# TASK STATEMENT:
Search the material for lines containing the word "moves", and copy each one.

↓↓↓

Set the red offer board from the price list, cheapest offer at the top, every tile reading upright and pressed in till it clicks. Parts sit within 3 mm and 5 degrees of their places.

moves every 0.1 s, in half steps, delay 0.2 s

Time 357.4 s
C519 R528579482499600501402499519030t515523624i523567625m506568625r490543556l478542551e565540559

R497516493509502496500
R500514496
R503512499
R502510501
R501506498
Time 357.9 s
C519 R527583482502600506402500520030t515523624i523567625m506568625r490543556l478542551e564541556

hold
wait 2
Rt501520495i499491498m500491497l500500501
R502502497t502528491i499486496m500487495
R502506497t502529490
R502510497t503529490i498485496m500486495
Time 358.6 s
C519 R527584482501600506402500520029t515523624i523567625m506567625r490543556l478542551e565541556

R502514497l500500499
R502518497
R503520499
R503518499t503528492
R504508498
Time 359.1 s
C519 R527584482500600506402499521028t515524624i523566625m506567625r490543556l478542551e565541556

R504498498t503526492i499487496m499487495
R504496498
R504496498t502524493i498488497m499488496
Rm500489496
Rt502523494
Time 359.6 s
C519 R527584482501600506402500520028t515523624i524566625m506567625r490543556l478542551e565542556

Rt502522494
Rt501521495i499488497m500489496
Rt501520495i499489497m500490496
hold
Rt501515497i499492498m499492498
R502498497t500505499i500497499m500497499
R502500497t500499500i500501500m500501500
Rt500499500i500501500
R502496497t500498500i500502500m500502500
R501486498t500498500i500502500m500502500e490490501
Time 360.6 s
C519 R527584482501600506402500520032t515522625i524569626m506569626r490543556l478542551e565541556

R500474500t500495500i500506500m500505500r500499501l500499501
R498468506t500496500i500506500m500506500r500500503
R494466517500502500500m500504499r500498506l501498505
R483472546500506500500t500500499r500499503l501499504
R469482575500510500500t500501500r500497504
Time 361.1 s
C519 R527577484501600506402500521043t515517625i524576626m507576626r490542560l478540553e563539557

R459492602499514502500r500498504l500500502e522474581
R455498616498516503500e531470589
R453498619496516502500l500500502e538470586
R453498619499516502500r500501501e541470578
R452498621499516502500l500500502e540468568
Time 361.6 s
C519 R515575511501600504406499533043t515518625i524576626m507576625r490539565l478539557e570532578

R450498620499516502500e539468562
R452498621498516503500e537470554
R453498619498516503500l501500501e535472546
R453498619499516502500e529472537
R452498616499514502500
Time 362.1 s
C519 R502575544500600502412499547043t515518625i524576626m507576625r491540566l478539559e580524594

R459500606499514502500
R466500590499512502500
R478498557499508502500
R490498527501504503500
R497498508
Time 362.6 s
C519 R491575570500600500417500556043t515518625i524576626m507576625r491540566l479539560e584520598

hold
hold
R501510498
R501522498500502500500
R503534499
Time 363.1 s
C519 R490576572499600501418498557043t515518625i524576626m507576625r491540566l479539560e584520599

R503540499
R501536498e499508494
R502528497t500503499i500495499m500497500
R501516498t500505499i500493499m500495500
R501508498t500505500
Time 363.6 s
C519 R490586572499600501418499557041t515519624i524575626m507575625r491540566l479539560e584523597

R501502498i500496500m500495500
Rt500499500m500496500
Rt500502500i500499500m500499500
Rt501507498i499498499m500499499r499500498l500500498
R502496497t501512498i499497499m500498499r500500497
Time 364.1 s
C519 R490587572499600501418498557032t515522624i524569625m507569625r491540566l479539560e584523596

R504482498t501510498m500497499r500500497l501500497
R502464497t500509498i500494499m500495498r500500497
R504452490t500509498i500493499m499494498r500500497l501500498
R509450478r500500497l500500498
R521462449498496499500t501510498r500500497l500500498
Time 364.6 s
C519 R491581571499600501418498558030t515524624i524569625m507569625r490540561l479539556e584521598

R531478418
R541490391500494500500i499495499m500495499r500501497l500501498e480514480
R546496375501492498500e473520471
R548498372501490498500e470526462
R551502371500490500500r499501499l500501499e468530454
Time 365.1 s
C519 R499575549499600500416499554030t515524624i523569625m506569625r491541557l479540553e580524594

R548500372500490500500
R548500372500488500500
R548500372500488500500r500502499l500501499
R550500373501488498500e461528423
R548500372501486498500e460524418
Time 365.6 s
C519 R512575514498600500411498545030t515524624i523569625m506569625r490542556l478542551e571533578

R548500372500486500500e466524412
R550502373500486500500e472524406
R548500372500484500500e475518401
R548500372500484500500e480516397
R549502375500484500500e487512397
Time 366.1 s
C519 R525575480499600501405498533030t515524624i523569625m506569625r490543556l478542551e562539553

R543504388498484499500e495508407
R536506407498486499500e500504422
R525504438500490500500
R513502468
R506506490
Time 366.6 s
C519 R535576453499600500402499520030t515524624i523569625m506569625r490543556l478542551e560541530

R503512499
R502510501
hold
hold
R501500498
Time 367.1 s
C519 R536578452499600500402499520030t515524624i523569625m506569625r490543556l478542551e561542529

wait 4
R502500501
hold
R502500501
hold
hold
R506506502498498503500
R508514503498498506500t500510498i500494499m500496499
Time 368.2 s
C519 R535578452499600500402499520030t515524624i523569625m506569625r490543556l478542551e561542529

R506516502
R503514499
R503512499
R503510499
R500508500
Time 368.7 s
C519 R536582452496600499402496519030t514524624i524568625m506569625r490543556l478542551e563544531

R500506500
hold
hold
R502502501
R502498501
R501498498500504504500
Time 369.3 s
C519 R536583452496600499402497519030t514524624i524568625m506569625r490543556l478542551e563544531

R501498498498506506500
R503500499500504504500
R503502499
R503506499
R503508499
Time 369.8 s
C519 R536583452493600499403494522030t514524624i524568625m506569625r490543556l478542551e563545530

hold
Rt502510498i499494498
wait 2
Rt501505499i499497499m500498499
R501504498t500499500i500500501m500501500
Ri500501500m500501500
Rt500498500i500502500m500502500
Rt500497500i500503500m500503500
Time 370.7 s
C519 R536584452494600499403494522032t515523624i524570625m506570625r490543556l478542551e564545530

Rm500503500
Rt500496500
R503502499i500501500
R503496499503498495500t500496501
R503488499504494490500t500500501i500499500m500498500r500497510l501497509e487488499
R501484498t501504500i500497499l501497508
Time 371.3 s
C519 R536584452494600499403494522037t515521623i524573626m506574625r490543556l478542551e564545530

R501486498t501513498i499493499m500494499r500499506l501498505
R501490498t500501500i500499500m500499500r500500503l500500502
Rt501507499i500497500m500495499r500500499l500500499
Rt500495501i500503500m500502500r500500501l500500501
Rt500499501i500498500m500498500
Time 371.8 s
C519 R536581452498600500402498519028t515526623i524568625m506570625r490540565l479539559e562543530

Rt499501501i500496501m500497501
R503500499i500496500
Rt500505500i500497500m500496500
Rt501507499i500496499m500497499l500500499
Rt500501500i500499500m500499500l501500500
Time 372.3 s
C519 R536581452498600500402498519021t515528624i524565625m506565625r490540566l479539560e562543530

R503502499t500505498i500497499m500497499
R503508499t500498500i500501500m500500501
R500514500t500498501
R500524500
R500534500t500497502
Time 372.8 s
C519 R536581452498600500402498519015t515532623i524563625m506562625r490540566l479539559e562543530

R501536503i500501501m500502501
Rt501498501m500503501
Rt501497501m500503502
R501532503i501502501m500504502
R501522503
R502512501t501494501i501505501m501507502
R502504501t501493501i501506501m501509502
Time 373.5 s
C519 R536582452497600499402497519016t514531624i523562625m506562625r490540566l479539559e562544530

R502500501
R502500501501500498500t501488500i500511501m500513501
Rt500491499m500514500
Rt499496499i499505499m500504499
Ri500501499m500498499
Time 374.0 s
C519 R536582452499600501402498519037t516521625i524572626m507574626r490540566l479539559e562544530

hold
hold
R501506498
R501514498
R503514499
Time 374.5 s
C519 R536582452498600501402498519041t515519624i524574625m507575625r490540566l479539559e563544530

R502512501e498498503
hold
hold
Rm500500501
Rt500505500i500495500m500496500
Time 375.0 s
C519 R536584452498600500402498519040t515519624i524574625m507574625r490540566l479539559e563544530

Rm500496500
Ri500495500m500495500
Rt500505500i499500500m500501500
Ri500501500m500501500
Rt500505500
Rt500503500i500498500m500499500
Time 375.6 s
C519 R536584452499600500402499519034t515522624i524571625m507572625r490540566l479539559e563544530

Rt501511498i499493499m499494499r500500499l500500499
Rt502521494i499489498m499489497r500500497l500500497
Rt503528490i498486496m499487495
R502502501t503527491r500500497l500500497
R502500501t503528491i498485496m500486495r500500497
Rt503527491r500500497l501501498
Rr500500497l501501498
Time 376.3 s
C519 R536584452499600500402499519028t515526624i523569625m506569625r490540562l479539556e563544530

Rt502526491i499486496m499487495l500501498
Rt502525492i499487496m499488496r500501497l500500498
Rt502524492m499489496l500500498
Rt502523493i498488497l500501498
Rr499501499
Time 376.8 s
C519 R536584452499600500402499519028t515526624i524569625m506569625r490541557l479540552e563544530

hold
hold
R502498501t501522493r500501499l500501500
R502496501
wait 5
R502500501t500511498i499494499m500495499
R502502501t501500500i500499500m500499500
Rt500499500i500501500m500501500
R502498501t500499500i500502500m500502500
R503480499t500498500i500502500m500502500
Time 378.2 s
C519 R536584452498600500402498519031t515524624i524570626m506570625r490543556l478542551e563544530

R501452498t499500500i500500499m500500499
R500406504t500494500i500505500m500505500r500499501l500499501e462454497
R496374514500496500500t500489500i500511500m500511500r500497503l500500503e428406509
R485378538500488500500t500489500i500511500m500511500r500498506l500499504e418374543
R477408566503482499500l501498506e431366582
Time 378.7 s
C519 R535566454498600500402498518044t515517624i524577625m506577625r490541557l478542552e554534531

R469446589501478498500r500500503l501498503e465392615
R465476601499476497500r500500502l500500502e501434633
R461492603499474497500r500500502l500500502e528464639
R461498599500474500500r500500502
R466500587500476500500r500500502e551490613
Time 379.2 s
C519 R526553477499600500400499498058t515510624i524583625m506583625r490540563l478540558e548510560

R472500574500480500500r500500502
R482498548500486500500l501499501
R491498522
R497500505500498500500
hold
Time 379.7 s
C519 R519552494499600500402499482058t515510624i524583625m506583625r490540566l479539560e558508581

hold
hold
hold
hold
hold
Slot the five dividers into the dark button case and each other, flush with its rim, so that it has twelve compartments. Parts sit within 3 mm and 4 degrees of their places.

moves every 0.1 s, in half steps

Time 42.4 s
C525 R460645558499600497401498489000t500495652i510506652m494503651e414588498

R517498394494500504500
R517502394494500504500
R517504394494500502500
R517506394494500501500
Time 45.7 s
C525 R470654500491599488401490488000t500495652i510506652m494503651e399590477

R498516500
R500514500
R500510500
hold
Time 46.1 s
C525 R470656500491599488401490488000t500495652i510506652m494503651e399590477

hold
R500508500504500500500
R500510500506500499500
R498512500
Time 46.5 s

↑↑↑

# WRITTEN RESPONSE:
moves every 0.1 s, in half steps, delay 0.2 s
moves every 0.1 s, in half steps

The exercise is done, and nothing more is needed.